I have the arrays and variables declared already. The types that you see are called EEmcParticleCandidate and that's a type that reads from a tree of information, and I have a whole set of classes and headers that tell that how to behave.
Thanks.
Bool_t used[2];
if (num[0]==2 && num[1]==2) {
TIter photonIterIU(mPhotonArray[0]);
while(IU_photon=(EEmcParticleCandidate_t*)photonIterIU.Next()){
if (IU_photon->E > thresh2) {
distMin=1000.0;
index = 0;
IU_PhotonArray[index] = IU_photon;
TIter photonIterTSP(mPhotonArray[1]);
while(TSP_photon=(EEmcParticleCandidate_t*)photonIterTSP.Next()) {
if (TSP_photon->E > thresh2) {
Float_t Xpos_IU = IU_photon->position.fX;
Float_t Ypos_IU = IU_photon->position.fY;
Float_t Xpos_TSP = TSP_photon->position.fX;
Float_t Ypos_TSP = TSP_photon->position.fY;
distance_1 = find distance //formula didnt fit here //
if (distance_1 < distMin){
distMin = distance_1;;
for (Int_t i=0;i<2;i++){
used[i] = false;
} //for
used[index] = true;
TSP_PhotonArray[index] = TSP_photon;
index++;
} //if
} //if thresh
} // while TSP
} //if thresh
} // while IU
Thats all I have at the moment... work in progress, I realize all of the braces aren't closed. This is just a simple logic question.
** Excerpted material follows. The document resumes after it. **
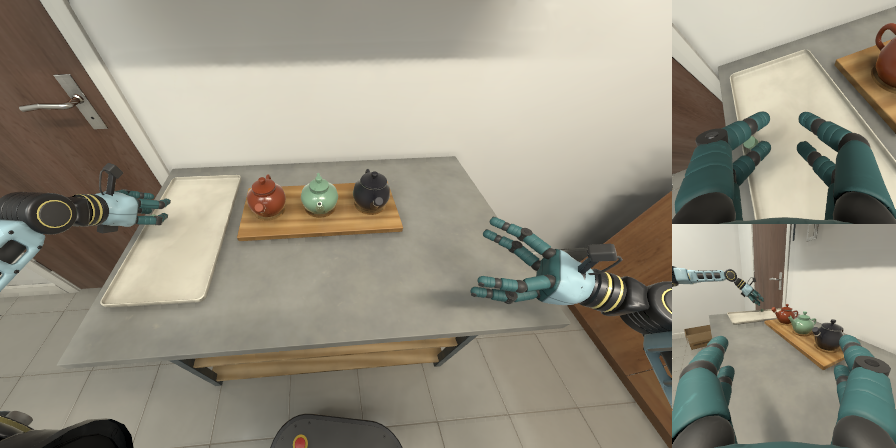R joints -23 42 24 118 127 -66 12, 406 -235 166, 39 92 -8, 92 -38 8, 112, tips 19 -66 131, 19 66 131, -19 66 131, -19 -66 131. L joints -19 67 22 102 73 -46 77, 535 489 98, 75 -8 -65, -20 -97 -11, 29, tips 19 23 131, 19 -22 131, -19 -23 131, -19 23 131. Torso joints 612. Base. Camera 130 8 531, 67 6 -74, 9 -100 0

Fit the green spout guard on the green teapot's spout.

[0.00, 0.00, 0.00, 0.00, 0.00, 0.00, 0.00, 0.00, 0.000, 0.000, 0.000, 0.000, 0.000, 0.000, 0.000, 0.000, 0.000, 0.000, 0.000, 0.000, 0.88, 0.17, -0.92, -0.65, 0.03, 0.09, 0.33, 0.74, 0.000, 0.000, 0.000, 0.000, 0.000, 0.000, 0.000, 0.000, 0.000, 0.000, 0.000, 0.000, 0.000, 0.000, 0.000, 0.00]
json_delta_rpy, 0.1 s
This may take a few iterations.
As a particle physicist, you should understand the importance of breaking things down into their component parts. Let's start with iterating over all TSP photons. It looks as if the relevant code is here:
TIter photonIterTSP(mPhotonArray[1]);
while(TSP_photon=(EEmcParticleCandidate_t*)photonIterTSP.Next()) {
...
if(a certain condition is met)
TSP_PhotonArray[index] = TSP_photon;
}
So TSP_photon is a pointer, you will be copying it into the array TSP_PhotonArray (if the energy of the photon exceeds a fixed threshold), and you go to a lot of trouble keeping track of which pointers have already been so copied. There is a better way, but for now let's just consider the problem of finding the best match:
distMin=1000.0;
while(TSP_photon= ... ) {
distance_1 = compute_distance_somehow();
if (distance_1 < distMin) {
distMin = distance_1;
TSP_PhotonArray[index] = TSP_photon; // <-- BAD
index++; // <-- VERY BAD
}
}
This is wrong. Suppose you find a TSP_photon with the smallest distance yet seen. You haven't yet checked all TSP photons, so this might not be the best, but you store the pointer anyway, and increment the index. Then if you find another match that's even better, you'll store that one too. Conceptually, it should be something like this:
distMin=1000.0;
best_photon_yet = NULL;
while(TSP_photon= ... ) {
distance_1 = compute_distance_somehow();
if (distance_1 < distMin) {
distMin = distance_1;
best_pointer_yet = TSP_photon;
}
}
// We've now finished searching the whole list of TSP photons.
TSP_PhotonArray[index] = best_photon_yet;
index++;
Post a comment to this answer, telling me if this makes sense; if so, we can proceed, if not, I'll try to clarify.